The ECB considers CBDCs to be superior to Bitcoin since they offer seamless support for currency conversions. Not only that, but they also provide incredibly quick settlement times while assisting in the maintenance of monetary sovereignty.
We probably can’t expect the ECB to fall in love with its fierce competitor pointing out everything that’s wrong with its current set up, can we?
Crypto Bridge Nomad Drained of Nearly $200M in Exploit
On Monday, the Nomad cross-chain token bridge was attacked, and the attackers practically drained the protocol of all its cash. Nearly $200 million worth of cryptocurrency was lost due to the hack.
Similar to previous cross-chain bridges, Nomad enables users to transfer tokens back and forth between several blockchains. The attack on Monday is the most recent in a line of widely reported instances that have raised concerns about the safety of cross-chain bridges.
The Nomad team admitted to the exploit on Twitter.
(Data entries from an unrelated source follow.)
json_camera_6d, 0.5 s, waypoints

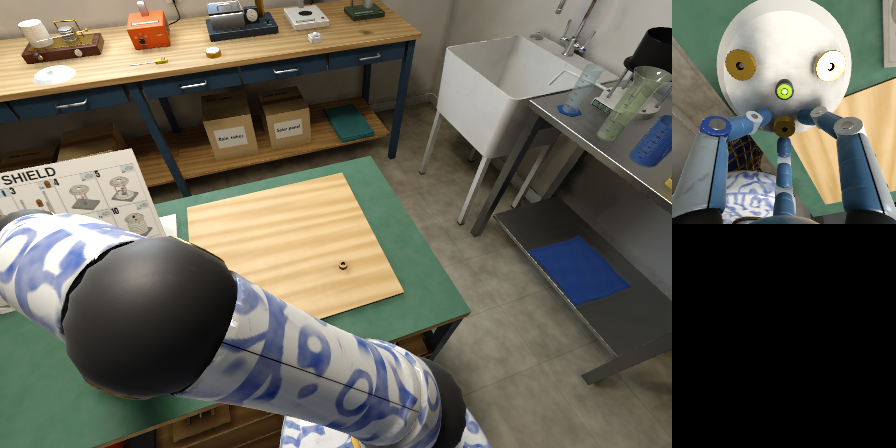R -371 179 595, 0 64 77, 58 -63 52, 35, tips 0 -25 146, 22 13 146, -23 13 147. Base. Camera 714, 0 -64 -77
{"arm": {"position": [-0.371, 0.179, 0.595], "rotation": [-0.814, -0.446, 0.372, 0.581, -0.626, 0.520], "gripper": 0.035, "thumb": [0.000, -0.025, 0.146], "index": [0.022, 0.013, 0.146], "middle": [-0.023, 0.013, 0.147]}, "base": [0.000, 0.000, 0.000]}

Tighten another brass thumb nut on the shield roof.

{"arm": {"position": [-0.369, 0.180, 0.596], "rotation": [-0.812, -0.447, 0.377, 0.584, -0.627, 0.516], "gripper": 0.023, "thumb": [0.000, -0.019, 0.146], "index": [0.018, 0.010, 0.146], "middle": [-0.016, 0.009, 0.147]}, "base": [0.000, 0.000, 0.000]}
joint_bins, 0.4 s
Leading organisations for blockchain intelligence and forensics have been retained, according to the team, and an investigation is still ongoing.
"We have alerted law enforcement, and we are working nonstop to resolve the issue and deliver timely information. Identification of the involved accounts, money recovery, and money tracing are our objectives."
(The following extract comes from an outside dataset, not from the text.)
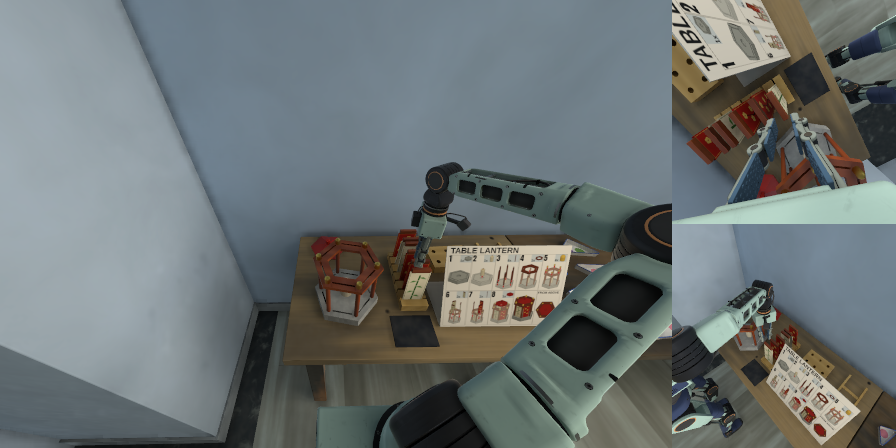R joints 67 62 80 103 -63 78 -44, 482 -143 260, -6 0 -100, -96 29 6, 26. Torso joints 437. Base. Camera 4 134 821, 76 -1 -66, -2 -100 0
At around 9:23 pm UTC, a hacker used the bridge to extract 100 WBTCs worth $2.3 million, which was the first indication that trouble was brewing.
To take part in the money drain, a number of people duplicated the code of the first suspicious transaction and modified the address.
Between the blockchains of Ethereum (ETH), Avalanche (AVAX), Evmos (EVMOS), Moonbeam (GLMR), and Milkomeda C1, token transfers were possible thanks to the Nomad bridge.
The Nomad bridge nearly completely lost all of the $190.7 million that was locked in it.
Strangely, several of the transactions involving the exploit had the same value. As an illustration, more than 200 transactions totalling exactly 202,440.725413 USDC were made.
From the bridge, a number of tokens, including WBTC, WETH, USDC, FRAX, CQT, HBOT, IAG, DAI, GERO, CARDS, SDL, and C3, were stolen.
The attack occurred as a result of a subpar operating strategy, which Oxfoobar claims resulted in "failed Merkle root initialisation which led to every message being proven legitimate by default."
The Nomad team acknowledged the exploit and stated that it was looking into the circumstances.
Moonbeam entered maintenance mode in the interim "to examine a security incident with a deployed smart contract on the network."